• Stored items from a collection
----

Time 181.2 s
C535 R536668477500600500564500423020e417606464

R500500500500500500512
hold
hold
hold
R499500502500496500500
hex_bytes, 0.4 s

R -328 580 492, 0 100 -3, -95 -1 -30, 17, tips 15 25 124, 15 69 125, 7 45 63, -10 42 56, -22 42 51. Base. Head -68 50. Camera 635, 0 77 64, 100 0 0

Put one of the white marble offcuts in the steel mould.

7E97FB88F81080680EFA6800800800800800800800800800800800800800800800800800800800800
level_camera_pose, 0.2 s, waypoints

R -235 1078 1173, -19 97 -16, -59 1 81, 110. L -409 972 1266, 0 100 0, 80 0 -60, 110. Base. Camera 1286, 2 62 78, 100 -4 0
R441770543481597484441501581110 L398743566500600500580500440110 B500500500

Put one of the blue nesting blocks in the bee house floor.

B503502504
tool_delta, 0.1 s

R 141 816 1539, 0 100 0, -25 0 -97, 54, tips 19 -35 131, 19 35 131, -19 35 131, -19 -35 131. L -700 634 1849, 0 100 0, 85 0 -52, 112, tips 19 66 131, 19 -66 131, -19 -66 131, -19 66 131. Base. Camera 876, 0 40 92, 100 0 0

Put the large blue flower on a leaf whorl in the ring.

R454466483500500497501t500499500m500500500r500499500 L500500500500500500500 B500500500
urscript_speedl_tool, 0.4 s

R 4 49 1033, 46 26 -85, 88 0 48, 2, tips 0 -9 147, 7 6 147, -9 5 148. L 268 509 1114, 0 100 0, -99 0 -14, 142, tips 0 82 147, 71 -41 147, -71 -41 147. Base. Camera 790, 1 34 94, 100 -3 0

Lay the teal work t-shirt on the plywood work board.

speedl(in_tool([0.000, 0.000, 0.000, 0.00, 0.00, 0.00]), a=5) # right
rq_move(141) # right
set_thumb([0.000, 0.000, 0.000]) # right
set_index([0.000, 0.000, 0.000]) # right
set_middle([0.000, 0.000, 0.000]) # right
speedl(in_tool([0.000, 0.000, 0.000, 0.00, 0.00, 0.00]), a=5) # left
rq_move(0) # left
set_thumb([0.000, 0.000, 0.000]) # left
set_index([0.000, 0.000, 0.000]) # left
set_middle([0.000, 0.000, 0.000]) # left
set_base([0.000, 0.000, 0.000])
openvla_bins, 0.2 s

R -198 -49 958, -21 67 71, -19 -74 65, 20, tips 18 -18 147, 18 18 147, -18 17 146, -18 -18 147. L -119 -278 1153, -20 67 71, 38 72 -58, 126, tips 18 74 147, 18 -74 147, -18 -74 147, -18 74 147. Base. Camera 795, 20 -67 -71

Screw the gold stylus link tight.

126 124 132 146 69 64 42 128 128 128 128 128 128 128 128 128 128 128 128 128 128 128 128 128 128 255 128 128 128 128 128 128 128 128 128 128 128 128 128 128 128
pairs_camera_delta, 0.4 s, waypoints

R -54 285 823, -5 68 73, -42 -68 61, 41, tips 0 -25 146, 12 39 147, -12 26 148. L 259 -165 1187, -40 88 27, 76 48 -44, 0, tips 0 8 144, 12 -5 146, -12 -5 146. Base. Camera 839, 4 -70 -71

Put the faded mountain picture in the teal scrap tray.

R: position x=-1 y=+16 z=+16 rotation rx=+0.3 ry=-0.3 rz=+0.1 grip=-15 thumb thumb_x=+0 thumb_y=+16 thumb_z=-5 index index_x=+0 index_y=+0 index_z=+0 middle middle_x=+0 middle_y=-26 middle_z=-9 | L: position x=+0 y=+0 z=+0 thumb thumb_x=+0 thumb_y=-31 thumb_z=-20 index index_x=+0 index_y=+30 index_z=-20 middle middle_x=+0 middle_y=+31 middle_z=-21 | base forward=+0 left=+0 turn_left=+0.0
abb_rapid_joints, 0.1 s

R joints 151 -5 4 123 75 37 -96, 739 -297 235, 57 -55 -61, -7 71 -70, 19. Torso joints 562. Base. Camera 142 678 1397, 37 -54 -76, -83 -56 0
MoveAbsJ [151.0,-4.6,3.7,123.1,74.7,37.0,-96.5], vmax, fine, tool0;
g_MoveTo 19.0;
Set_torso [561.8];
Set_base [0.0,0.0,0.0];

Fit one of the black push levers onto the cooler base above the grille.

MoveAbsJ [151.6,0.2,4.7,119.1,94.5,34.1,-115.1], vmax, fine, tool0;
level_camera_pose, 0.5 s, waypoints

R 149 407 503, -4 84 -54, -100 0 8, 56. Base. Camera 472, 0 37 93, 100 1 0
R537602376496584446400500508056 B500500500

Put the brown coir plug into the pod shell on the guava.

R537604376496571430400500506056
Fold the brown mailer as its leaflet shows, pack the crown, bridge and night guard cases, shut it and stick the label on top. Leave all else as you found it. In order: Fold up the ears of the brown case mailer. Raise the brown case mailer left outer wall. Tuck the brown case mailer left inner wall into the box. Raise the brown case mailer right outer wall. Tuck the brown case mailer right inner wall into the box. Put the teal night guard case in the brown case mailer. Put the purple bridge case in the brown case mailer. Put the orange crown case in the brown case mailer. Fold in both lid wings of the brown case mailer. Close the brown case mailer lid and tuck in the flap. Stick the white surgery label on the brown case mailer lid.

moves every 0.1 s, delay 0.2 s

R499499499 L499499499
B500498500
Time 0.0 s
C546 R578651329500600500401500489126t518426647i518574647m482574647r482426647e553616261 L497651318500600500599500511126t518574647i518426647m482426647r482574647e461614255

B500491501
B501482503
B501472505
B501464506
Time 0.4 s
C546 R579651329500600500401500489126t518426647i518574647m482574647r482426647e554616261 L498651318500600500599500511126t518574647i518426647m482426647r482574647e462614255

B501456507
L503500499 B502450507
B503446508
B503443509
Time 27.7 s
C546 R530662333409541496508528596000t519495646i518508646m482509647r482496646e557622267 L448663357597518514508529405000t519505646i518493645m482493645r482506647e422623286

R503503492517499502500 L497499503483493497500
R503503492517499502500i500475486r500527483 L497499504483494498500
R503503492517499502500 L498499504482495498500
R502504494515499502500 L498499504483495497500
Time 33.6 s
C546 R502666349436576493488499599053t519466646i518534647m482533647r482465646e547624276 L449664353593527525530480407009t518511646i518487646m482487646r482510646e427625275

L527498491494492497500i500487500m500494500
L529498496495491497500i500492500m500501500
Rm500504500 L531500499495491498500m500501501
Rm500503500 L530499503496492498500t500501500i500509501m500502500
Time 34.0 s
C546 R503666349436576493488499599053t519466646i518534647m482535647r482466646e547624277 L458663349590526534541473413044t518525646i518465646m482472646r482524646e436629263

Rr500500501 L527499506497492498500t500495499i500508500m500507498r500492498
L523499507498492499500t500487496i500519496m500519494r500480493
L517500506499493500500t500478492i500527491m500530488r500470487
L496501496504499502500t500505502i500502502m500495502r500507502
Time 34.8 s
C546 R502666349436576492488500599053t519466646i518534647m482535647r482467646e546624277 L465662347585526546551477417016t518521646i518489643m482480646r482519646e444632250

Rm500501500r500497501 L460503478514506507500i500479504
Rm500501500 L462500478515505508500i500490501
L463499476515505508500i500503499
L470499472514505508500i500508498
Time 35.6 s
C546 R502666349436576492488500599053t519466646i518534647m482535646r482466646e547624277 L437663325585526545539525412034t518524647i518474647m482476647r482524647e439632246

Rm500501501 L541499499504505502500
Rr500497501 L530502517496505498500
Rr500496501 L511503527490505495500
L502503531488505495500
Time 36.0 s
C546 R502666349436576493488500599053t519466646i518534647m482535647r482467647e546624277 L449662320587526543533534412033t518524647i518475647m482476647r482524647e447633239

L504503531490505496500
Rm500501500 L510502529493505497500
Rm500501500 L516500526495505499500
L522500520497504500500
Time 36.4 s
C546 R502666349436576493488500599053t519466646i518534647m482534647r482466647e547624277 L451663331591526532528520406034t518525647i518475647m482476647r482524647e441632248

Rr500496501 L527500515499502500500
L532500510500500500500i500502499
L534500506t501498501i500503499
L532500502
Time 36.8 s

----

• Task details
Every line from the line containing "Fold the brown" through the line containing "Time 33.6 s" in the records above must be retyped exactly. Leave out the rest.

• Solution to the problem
Fold the brown mailer as its leaflet shows, pack the crown, bridge and night guard cases, shut it and stick the label on top. Leave all else as you found it. In order: Fold up the ears of the brown case mailer. Raise the brown case mailer left outer wall. Tuck the brown case mailer left inner wall into the box. Raise the brown case mailer right outer wall. Tuck the brown case mailer right inner wall into the box. Put the teal night guard case in the brown case mailer. Put the purple bridge case in the brown case mailer. Put the orange crown case in the brown case mailer. Fold in both lid wings of the brown case mailer. Close the brown case mailer lid and tuck in the flap. Stick the white surgery label on the brown case mailer lid.

moves every 0.1 s, delay 0.2 s

R499499499 L499499499
B500498500
Time 0.0 s
C546 R578651329500600500401500489126t518426647i518574647m482574647r482426647e553616261 L497651318500600500599500511126t518574647i518426647m482426647r482574647e461614255

B500491501
B501482503
B501472505
B501464506
Time 0.4 s
C546 R579651329500600500401500489126t518426647i518574647m482574647r482426647e554616261 L498651318500600500599500511126t518574647i518426647m482426647r482574647e462614255

B501456507
L503500499 B502450507
B503446508
B503443509
Time 27.7 s
C546 R530662333409541496508528596000t519495646i518508646m482509647r482496646e557622267 L448663357597518514508529405000t519505646i518493645m482493645r482506647e422623286

R503503492517499502500 L497499503483493497500
R503503492517499502500i500475486r500527483 L497499504483494498500
R503503492517499502500 L498499504482495498500
R502504494515499502500 L498499504483495497500
Time 33.6 s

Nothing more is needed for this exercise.